Nos meses subsequentes novas notícias pugnaram sistematicamente pela ascensão de Armação de Pêra a sede de freguesia. Finalmente, a 10 de abril de 1933, e muito antes da publicação do novo Código Administrativo, o Decreto n.º 22:430 consignava o desejo dos armacenenses:
«Atendendo ao que representaram os habitantes da povoação de Armação de Pera, da freguesia de Alcantarilha, concelho de Silves, distrito de Faro, no sentido de ser a mesma povoação desanexada da freguesia a que pertence e passar a constituir uma outra freguesia;
Tendo em vista o número de habitantes da mencionada povoação, que ascende a 1:500;
Considerando que a referida povoação é uma excelente praia de banhos, muito frequentada, e um importante centro piscatório:
Tendo em vista a informação favorável do governador civil de Faro;
(…) Hei por bem decretar, para valer como lei, o seguinte:
Artigo 1.º É desanexada da freguesia de Alcantarilha, concelho de Silves, distrito de Faro, a povoação de Armação de Pera e alguns casais próximos.

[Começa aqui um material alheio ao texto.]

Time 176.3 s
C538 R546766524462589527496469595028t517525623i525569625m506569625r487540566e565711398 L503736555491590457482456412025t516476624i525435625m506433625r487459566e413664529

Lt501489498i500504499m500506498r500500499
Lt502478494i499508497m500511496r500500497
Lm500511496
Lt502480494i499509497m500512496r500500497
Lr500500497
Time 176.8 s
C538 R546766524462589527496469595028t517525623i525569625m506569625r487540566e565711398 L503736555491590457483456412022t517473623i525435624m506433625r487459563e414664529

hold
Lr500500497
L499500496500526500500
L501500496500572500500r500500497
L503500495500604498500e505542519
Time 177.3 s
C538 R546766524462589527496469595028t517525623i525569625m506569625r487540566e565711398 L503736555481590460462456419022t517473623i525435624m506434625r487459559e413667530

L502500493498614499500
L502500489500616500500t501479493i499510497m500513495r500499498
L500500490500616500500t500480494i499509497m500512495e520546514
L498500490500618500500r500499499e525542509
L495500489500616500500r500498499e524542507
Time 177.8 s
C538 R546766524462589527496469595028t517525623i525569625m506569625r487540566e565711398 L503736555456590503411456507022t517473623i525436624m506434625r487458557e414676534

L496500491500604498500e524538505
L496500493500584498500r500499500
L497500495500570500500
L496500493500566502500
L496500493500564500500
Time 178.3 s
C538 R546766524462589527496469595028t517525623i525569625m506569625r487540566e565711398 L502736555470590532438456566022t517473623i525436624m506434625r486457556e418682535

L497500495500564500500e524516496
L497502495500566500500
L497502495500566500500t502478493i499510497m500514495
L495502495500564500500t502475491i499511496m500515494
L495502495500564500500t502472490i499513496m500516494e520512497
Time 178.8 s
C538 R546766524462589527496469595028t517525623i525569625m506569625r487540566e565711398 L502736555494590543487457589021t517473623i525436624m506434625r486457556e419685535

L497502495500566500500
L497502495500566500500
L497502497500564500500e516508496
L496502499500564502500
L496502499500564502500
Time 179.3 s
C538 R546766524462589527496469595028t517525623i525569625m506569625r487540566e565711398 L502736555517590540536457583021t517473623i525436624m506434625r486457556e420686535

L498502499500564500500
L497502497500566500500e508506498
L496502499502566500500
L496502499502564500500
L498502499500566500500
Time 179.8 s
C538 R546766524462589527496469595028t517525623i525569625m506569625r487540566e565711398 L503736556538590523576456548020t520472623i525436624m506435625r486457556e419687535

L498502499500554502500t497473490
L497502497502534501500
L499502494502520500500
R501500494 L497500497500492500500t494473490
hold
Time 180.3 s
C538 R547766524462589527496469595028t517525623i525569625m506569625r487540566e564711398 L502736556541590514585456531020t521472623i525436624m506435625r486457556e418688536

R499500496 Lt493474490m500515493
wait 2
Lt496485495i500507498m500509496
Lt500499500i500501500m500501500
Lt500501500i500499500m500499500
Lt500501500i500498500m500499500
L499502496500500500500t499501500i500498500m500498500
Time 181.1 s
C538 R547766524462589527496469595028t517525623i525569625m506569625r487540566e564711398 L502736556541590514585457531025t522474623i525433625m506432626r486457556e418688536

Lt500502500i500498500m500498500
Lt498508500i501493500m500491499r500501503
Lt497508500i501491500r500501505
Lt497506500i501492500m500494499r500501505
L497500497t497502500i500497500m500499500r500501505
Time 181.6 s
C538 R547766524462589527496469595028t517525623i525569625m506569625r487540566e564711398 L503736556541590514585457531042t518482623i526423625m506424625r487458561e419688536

Artigo 2.º Com sede na povoação de Armação de Pera é criada a freguesia do mesmo nome, assim delimitada (…).
Artigo 3.º Fica revogada a legislação em contrário. (…)».
O acontecimento foi recebido na aldeia com regozijo, como noticiou o «Diário de Notícias», na edição de 13 de abril: «Armação de Pêra, 11 – Hoje, pelas 10 horas chegou a notícia da criação da freguesia, com sede nesta localidade, o que provocou grande júbilo, tendo subido ao ar algumas girândolas de foguetes».
Mas se o processo para a criação da freguesia havia sido moroso, a sua materialização não seria mais célere. Mário Lyster Franco havia vaticinado que os seus limites territoriais estavam naturalmente demarcados, contudo, não teve o mesmo entendimento a Câmara de Lagoa. Esta viria, pouco depois, protestar, alegando terem sido atribuídas à nova freguesia «grande número de prédios rústicos e alguns casais da freguesia de Porches», daquele concelho, e nem a visita do governador civil, em setembro de 1933, com vista à resolução do conflito, acalmou os ânimos. Em 24 de maio seguinte eram nomeadas duas comissões, uma pela Câmara de Silves, outra pela de Lagoa, todavia em 1935 a contenda ainda se arrastava. Pese embora esta contrariedade, os armacenenses haviam finalmente realizado o seu sonho. O seu esforço e bairrismo, a que não foi alheio o apoio do Dr. Mário Lyster Franco/ «Diário de Notícias», surtira efeito e Armação de Pêra era agora sede de freguesia.
Noventa anos depois podem os armacenences orgulhar-se da determinação dos seus antepassados, ainda que só muito recentemente a sua Junta de Freguesia usufrua de instalações condignas.
[1] Nos lugares de honra sentaram-se o Dr. Martinho Simões, tenente Matias de Freitas (governador civil), ladeados por Matos Cruz Martins Ribeiro, Dr. Francisco Prudêncio, e Dr. Lyster Franco. Os restantes lugares foram ocupados por Dr. José António dos Santos (secretário geral do Governo Civil e armacenense), Luciano Pereira, Henrique Gomes, tenente Heitor Patrício, Gregório Nunes Mascarenhas, João de Mira, Francisco Fernandes Pereira, José Simão da Silva, José Patrício dos Santos, José Delfino Leote, Eurico dos Santos Patrício, Joaquim Quirino Parrinha, José Guerreiro Lapa, José Mendonça Felício, António Joaquim Gonçalves Barão e José Gonçalves.